Tidal and Wave Energy
The ocean holds enormous energy in its tides and waves, but harvesting it commercially remains a challenge. Tidal energy systems typically place turbines on the seafloor in channels with strong tidal currents. Wave energy devices capture the motion of surface waves through various mechanical designs.
Both technologies are still in early stages. Pilot projects have been tested in locations with strong tidal flows, like Puget Sound in Washington state and coastal Scotland, but scaling up has proven difficult. Costs are high, saltwater is brutal on equipment, and environmental effects on marine life still need more study. For now, tidal and wave energy contribute a negligible share of global electricity, though the resource itself is vast and predictable.
Cost Advantage Over Fossil Fuels
Renewable energy is no longer just cleaner than fossil fuels. It’s cheaper. Projected costs for new power plants entering service in 2030, expressed in 2024 dollars per megawatt-hour, tell a clear story: onshore wind comes in at about $30, solar PV at roughly $38, and natural gas combined-cycle at $53. Coal is so uncompetitive that the EIA’s latest projections don’t even include a standard coal plant for comparison.
These figures include available tax credits, but even without them, the trend is unmistakable. The fuel for solar and wind is free. Once you build the infrastructure, operating costs are low. Fossil fuel plants, by contrast, must continuously purchase fuel at prices that fluctuate with global markets.
Grid Storage and Reliability
The biggest knock against solar and wind has always been intermittency: the sun sets, the wind dies down. Battery storage is rapidly solving this problem. Utility-scale lithium-ion battery systems are now being deployed at 60-megawatt scale, with storage durations ranging from 2 to 10 hours. A typical 4-hour system stores 240 megawatt-hours of energy, enough to power roughly 20,000 homes for those four hours.
Pumped storage hydropower adds another layer of reliability. Together, these storage technologies allow grid operators to bank excess renewable electricity during peak production and release it during periods of high demand. The combination of cheap generation and improving storage is what makes the shift to renewables not just environmentally motivated but economically practical.
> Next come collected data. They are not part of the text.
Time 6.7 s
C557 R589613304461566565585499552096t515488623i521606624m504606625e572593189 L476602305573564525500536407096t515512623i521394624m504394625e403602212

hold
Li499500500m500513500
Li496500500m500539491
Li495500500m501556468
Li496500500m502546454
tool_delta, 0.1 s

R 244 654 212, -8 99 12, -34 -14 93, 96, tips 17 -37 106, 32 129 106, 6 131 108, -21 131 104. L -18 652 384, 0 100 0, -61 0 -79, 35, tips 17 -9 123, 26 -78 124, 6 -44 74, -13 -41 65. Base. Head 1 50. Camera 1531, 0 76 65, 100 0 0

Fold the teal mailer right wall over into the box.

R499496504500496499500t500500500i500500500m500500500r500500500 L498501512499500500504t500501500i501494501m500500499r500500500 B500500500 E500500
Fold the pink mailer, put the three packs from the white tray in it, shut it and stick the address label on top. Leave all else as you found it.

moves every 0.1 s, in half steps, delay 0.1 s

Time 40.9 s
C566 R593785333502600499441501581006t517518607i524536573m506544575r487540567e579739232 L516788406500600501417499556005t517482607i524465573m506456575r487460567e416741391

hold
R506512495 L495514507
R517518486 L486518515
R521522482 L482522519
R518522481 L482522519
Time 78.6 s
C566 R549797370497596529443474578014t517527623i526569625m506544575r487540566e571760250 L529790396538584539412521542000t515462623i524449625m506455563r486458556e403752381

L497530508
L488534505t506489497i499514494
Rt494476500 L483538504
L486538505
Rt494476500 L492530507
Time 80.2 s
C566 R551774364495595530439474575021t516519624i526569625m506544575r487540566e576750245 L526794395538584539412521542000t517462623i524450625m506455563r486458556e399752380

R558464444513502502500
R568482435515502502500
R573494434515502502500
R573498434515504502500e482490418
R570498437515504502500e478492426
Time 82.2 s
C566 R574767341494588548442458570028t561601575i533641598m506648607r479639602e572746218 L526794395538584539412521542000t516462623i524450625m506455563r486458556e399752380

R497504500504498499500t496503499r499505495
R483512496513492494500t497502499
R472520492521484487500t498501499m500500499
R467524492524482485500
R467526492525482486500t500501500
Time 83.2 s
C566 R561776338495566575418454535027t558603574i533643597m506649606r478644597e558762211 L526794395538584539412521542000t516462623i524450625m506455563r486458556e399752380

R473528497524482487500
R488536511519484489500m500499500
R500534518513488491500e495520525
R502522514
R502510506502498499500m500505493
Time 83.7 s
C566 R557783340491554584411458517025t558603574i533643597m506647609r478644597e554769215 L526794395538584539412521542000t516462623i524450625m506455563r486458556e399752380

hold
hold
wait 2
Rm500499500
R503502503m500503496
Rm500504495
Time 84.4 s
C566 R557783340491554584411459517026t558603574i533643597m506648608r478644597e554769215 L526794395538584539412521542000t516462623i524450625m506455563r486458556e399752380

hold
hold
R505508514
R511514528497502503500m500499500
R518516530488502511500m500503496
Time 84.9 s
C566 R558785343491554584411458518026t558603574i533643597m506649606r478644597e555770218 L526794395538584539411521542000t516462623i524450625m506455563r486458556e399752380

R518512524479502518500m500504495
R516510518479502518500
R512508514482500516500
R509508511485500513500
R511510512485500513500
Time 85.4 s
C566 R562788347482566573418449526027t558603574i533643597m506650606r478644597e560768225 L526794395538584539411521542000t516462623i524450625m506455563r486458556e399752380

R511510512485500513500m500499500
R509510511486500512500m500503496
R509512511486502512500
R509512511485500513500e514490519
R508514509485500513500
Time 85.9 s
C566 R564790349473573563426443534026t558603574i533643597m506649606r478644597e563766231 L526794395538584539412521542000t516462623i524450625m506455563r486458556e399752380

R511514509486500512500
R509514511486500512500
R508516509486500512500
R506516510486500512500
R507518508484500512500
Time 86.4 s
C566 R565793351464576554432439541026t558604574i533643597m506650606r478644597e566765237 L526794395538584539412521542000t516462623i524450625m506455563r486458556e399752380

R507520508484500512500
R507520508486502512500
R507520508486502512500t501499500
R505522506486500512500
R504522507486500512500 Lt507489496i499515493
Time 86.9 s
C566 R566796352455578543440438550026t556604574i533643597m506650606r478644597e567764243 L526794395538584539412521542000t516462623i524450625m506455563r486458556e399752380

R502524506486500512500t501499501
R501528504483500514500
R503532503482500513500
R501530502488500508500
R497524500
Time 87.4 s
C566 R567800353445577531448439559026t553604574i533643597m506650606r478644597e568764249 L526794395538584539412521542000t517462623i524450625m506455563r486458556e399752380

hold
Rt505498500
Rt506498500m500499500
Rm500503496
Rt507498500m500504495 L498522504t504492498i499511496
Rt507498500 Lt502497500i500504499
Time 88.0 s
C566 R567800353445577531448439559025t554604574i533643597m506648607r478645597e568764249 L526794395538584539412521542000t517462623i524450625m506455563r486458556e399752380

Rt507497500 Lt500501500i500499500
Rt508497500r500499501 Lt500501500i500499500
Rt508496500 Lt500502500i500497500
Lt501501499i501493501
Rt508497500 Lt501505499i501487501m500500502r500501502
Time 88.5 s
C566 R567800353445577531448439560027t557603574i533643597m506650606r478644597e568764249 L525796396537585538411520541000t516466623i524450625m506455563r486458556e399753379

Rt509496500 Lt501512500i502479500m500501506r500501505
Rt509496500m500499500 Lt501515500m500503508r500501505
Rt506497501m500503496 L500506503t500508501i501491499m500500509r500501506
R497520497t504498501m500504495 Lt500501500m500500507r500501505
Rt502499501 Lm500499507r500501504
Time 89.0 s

Mineral and Material Requirements
Renewable energy systems require more minerals per unit of power than fossil fuel plants. Solar panels need copper, and a tripling of solar capacity by 2040 would roughly triple copper demand from that sector alone. Wind turbines, especially offshore models, use rare earth elements like neodymium in their permanent magnets, with demand for those materials projected to more than triple by 2040. Offshore wind also requires extensive cabling, pushing copper demand from wind toward 600,000 metric tons per year.
Battery storage adds lithium and cobalt to the equation. Sourcing these materials raises its own environmental and ethical concerns, from mining impacts to supply chain concentration in a handful of countries. Renewables dramatically reduce carbon emissions over their lifetime, but they shift the environmental footprint from ongoing fuel combustion to upfront material extraction. Recycling programs and alternative battery chemistries are areas of active development aimed at easing these pressures.